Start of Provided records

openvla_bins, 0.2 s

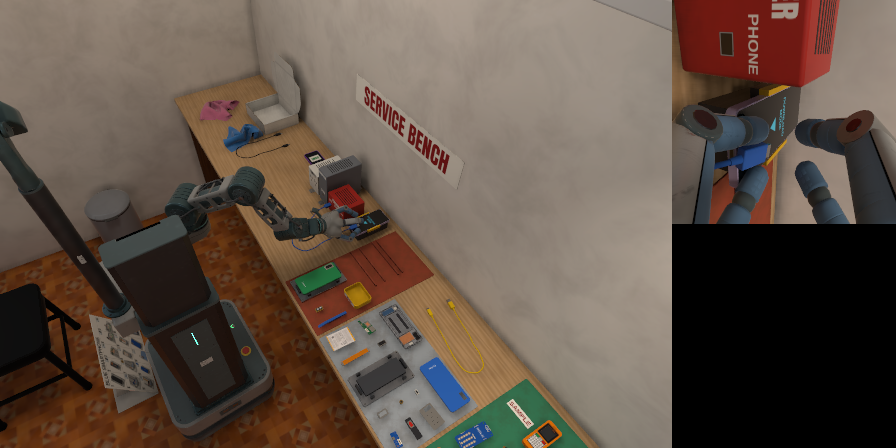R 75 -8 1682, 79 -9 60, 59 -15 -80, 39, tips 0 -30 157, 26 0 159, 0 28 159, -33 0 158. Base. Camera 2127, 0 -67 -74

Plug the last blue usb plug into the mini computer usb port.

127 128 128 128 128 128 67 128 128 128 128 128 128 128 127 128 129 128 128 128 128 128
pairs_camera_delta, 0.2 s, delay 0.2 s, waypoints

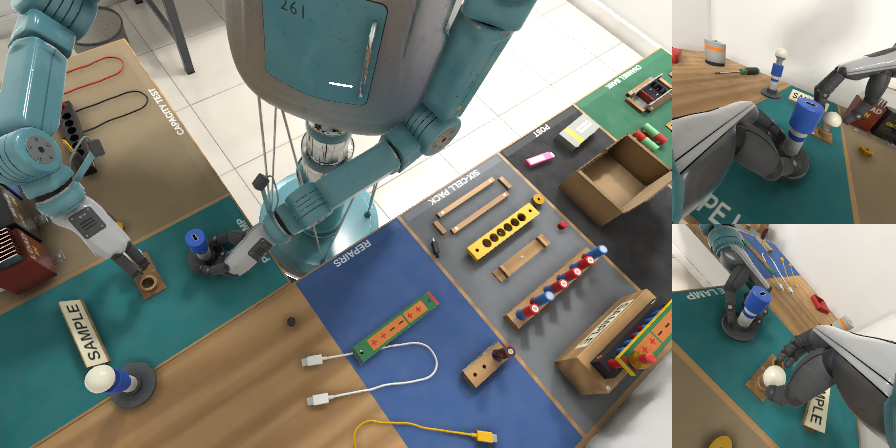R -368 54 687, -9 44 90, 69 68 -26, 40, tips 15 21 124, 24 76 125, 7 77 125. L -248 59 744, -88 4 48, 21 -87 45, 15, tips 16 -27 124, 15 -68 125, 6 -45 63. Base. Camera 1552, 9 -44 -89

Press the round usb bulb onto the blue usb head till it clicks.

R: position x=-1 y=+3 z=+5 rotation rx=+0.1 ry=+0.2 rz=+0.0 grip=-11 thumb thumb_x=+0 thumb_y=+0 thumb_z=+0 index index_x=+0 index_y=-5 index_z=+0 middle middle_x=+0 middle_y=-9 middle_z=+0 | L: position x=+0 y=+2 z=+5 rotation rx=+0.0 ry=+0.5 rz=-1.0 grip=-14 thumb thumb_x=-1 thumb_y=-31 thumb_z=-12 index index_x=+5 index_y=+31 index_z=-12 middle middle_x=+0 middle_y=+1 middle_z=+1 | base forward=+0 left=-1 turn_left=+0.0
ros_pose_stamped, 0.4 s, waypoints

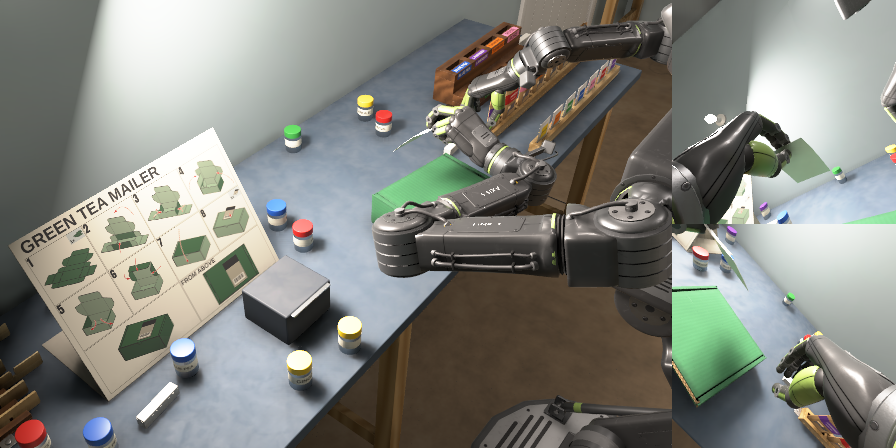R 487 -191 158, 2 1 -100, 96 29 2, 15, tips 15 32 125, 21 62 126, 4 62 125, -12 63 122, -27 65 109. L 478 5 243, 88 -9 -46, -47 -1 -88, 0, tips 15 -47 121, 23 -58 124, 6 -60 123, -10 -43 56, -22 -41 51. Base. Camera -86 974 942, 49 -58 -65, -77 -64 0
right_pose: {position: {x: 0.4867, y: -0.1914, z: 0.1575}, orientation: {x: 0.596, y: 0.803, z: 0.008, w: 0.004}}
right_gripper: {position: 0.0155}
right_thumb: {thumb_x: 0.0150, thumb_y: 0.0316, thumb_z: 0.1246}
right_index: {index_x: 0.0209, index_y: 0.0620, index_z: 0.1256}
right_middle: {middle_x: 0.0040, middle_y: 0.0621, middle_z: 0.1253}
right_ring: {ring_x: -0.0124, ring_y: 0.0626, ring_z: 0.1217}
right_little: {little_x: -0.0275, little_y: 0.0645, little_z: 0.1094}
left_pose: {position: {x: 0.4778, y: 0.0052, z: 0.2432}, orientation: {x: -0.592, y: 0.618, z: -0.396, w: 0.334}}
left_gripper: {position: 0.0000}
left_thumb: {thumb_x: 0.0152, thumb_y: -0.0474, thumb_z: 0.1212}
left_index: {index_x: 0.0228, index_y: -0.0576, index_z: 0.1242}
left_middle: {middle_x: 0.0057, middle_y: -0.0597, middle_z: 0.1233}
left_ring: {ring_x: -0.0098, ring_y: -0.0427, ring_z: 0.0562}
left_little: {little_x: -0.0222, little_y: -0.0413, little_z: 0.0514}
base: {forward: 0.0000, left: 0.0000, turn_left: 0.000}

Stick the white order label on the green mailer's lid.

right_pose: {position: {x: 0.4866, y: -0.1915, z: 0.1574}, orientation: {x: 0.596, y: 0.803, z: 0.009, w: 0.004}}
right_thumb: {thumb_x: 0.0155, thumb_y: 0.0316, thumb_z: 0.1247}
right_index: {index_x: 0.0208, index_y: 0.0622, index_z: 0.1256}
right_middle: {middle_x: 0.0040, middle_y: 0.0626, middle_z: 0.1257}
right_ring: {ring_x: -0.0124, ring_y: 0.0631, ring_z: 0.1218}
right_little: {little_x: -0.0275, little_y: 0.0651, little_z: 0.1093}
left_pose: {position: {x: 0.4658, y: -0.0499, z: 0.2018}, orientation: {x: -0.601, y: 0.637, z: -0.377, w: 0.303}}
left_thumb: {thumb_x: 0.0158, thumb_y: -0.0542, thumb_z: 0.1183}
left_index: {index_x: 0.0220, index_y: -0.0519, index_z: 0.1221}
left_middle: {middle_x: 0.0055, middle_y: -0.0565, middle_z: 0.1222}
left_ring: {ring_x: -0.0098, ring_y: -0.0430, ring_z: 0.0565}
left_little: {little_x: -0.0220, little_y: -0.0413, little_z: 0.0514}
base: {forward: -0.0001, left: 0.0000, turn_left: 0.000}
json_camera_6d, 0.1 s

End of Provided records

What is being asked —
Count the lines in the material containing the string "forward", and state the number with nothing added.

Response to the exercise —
3